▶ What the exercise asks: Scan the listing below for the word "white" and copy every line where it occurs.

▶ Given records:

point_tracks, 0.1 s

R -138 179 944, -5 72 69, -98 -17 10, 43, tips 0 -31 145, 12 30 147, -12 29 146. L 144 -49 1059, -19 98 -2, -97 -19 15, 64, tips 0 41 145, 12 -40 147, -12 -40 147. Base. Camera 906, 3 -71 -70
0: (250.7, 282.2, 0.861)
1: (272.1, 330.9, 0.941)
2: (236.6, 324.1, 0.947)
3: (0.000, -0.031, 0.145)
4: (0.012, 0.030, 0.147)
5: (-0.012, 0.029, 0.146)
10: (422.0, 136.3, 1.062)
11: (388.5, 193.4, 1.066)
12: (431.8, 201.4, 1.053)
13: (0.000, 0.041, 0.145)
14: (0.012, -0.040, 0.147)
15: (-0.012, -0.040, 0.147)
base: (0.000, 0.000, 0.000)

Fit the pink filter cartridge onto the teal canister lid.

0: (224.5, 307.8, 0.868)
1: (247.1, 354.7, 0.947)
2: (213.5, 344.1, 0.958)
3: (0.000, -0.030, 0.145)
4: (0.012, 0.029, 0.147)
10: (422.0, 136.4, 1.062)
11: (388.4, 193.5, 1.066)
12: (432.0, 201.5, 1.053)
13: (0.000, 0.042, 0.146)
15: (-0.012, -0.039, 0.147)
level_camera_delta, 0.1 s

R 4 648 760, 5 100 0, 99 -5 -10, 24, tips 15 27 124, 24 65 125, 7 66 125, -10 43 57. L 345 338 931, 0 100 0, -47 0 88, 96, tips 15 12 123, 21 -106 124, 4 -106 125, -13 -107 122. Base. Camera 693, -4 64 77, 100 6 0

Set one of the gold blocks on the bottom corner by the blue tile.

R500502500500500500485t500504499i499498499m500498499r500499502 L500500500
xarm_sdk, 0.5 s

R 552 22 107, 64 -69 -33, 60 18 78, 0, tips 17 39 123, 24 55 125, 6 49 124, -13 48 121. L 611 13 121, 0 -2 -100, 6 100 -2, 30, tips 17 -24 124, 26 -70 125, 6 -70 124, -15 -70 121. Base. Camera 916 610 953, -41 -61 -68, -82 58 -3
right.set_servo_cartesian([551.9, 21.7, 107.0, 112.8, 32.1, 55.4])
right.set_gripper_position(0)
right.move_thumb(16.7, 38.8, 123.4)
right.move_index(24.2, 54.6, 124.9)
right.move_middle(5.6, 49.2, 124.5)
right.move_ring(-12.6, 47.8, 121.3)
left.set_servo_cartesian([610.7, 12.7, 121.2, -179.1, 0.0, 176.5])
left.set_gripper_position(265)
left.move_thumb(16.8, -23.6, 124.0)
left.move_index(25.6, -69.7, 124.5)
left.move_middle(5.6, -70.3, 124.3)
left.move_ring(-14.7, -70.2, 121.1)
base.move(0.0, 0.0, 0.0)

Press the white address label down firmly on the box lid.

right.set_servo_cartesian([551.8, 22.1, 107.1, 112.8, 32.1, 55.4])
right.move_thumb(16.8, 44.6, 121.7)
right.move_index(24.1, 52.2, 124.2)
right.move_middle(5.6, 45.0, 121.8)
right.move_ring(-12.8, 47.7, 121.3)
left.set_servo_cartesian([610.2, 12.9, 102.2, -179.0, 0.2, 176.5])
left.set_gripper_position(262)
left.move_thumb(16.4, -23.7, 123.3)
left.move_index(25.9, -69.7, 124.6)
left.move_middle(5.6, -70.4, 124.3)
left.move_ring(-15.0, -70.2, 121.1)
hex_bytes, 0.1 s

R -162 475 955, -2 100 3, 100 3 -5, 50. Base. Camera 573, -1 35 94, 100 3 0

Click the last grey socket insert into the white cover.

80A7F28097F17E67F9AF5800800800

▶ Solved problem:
Press the white address label down firmly on the box lid.
Click the last grey socket insert into the white cover.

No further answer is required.